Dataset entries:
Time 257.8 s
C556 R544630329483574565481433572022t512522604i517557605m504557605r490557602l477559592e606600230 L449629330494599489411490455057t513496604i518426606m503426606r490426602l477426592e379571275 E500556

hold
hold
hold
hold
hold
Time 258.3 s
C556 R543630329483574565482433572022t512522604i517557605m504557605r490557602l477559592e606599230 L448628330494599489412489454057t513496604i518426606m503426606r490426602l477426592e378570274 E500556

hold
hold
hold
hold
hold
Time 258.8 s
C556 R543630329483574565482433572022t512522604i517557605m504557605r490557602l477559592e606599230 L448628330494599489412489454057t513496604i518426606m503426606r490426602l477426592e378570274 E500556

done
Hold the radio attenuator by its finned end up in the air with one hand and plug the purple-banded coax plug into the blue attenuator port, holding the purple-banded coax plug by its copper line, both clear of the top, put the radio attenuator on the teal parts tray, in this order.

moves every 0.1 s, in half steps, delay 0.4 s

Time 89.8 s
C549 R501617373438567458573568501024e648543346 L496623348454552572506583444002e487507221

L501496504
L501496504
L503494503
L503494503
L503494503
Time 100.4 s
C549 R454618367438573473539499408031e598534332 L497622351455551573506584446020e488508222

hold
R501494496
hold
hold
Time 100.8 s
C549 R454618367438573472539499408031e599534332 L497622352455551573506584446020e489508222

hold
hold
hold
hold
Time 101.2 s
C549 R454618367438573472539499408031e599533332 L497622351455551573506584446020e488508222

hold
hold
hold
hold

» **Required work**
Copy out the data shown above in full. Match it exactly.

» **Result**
Time 257.8 s
C556 R544630329483574565481433572022t512522604i517557605m504557605r490557602l477559592e606600230 L449629330494599489411490455057t513496604i518426606m503426606r490426602l477426592e379571275 E500556

hold
hold
hold
hold
hold
Time 258.3 s
C556 R543630329483574565482433572022t512522604i517557605m504557605r490557602l477559592e606599230 L448628330494599489412489454057t513496604i518426606m503426606r490426602l477426592e378570274 E500556

hold
hold
hold
hold
hold
Time 258.8 s
C556 R543630329483574565482433572022t512522604i517557605m504557605r490557602l477559592e606599230 L448628330494599489412489454057t513496604i518426606m503426606r490426602l477426592e378570274 E500556

done
Hold the radio attenuator by its finned end up in the air with one hand and plug the purple-banded coax plug into the blue attenuator port, holding the purple-banded coax plug by its copper line, both clear of the top, put the radio attenuator on the teal parts tray, in this order.

moves every 0.1 s, in half steps, delay 0.4 s

Time 89.8 s
C549 R501617373438567458573568501024e648543346 L496623348454552572506583444002e487507221

L501496504
L501496504
L503494503
L503494503
L503494503
Time 100.4 s
C549 R454618367438573473539499408031e598534332 L497622351455551573506584446020e488508222

hold
R501494496
hold
hold
Time 100.8 s
C549 R454618367438573472539499408031e599534332 L497622352455551573506584446020e489508222

hold
hold
hold
hold
Time 101.2 s
C549 R454618367438573472539499408031e599533332 L497622351455551573506584446020e488508222

hold
hold
hold
hold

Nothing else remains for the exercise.